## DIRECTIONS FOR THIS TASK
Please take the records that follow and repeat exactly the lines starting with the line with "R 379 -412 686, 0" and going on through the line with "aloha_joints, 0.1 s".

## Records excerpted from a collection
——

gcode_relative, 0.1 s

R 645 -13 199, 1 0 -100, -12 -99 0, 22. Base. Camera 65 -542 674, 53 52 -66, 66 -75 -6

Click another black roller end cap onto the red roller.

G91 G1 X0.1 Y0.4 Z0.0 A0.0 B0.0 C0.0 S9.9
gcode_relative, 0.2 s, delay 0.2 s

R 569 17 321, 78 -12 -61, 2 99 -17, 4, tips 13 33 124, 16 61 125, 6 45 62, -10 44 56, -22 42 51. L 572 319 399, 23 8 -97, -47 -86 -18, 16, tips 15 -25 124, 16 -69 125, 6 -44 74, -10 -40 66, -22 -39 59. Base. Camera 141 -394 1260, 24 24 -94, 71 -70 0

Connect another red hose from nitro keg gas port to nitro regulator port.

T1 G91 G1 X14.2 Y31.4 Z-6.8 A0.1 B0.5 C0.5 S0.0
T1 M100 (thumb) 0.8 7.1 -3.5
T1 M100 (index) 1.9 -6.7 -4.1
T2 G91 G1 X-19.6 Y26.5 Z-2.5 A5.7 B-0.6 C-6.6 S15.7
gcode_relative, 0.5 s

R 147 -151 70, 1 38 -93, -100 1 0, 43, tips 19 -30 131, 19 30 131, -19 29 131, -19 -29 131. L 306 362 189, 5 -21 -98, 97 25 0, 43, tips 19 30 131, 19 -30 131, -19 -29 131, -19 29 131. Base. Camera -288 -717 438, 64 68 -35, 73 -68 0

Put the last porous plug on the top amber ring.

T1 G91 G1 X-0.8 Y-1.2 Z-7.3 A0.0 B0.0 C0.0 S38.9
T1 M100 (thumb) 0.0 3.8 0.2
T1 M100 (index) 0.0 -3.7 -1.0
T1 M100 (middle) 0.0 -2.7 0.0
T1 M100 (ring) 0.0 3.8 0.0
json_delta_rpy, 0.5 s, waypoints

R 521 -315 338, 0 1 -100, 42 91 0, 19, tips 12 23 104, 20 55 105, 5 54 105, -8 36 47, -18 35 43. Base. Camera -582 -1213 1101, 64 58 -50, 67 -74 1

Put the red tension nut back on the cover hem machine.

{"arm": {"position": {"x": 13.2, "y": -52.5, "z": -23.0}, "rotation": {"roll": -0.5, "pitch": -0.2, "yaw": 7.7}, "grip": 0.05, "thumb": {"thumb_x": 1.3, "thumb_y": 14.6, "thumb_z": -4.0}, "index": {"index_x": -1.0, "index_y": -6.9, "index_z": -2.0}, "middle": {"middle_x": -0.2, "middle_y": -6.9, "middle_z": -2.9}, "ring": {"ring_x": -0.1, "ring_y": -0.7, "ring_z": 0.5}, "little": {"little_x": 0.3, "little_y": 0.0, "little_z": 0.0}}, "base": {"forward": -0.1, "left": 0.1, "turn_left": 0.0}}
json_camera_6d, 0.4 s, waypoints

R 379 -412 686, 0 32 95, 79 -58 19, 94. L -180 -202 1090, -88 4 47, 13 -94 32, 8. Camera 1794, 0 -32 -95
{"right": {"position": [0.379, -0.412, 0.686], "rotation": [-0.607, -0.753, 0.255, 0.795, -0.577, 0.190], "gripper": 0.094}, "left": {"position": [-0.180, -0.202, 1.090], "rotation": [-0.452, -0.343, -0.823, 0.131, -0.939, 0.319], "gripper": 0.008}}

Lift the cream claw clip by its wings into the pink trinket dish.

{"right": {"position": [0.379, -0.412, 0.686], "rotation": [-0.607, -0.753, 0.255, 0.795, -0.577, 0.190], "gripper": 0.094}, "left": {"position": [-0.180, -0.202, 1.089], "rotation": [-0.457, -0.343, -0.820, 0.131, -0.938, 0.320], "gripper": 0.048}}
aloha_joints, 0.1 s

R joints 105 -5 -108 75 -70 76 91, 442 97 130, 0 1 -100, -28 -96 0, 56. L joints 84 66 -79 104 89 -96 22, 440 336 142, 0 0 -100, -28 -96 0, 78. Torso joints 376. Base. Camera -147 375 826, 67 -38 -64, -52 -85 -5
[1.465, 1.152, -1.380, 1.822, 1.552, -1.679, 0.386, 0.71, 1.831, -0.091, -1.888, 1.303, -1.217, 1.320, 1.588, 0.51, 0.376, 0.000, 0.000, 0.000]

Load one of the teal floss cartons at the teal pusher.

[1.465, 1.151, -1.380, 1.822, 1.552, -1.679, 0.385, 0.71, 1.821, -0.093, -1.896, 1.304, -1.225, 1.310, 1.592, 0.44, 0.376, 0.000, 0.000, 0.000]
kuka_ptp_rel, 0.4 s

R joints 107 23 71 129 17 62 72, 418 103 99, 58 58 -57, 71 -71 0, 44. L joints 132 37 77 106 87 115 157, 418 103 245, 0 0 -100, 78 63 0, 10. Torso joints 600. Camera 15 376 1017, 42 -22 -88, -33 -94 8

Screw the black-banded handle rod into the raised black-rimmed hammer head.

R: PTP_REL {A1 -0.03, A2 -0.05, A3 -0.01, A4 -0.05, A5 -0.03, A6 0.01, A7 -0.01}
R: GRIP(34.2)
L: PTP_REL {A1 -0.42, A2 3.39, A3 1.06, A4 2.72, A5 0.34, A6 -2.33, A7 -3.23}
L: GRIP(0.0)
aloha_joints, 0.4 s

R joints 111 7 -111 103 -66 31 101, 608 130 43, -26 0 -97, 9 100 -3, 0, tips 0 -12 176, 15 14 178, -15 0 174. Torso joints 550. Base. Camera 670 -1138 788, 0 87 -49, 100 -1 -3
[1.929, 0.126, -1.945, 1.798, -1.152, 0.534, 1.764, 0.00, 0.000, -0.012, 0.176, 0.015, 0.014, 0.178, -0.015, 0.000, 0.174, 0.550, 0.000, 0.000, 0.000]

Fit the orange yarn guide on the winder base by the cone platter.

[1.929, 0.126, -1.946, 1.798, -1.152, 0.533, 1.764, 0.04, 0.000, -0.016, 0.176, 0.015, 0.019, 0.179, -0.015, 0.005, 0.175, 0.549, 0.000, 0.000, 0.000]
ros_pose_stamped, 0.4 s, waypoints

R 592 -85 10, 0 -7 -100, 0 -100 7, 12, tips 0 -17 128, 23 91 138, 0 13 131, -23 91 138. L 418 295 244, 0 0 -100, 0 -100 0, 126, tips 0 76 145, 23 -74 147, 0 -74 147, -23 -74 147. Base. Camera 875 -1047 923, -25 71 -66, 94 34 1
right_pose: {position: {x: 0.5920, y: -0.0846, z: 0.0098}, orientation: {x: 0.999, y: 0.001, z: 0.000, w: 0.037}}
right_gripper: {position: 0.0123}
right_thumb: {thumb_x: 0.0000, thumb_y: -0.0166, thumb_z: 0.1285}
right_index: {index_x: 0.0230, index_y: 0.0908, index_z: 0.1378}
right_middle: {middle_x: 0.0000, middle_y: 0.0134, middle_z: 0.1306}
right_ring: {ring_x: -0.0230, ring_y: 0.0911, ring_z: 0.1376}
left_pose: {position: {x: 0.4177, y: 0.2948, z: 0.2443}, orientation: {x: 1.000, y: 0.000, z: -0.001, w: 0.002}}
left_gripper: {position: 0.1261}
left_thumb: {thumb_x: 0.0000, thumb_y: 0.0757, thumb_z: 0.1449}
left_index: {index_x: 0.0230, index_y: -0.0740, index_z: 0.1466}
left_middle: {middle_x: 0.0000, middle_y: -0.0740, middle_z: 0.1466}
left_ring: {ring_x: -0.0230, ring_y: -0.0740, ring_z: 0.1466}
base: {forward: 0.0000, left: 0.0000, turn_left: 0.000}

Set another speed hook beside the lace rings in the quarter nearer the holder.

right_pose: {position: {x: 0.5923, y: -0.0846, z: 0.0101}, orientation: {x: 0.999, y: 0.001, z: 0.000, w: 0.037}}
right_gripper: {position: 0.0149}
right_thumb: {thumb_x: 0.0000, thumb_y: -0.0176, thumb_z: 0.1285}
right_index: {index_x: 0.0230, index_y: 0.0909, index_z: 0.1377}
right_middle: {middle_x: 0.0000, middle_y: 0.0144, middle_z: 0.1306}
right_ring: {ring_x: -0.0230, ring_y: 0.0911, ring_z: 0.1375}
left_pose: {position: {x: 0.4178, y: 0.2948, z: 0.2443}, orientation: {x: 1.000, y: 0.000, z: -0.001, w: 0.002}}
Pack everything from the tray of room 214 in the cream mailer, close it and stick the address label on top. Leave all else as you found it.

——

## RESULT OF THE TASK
R 379 -412 686, 0 32 95, 79 -58 19, 94. L -180 -202 1090, -88 4 47, 13 -94 32, 8. Camera 1794, 0 -32 -95
{"right": {"position": [0.379, -0.412, 0.686], "rotation": [-0.607, -0.753, 0.255, 0.795, -0.577, 0.190], "gripper": 0.094}, "left": {"position": [-0.180, -0.202, 1.090], "rotation": [-0.452, -0.343, -0.823, 0.131, -0.939, 0.319], "gripper": 0.008}}

Lift the cream claw clip by its wings into the pink trinket dish.

{"right": {"position": [0.379, -0.412, 0.686], "rotation": [-0.607, -0.753, 0.255, 0.795, -0.577, 0.190], "gripper": 0.094}, "left": {"position": [-0.180, -0.202, 1.089], "rotation": [-0.457, -0.343, -0.820, 0.131, -0.938, 0.320], "gripper": 0.048}}
aloha_joints, 0.1 s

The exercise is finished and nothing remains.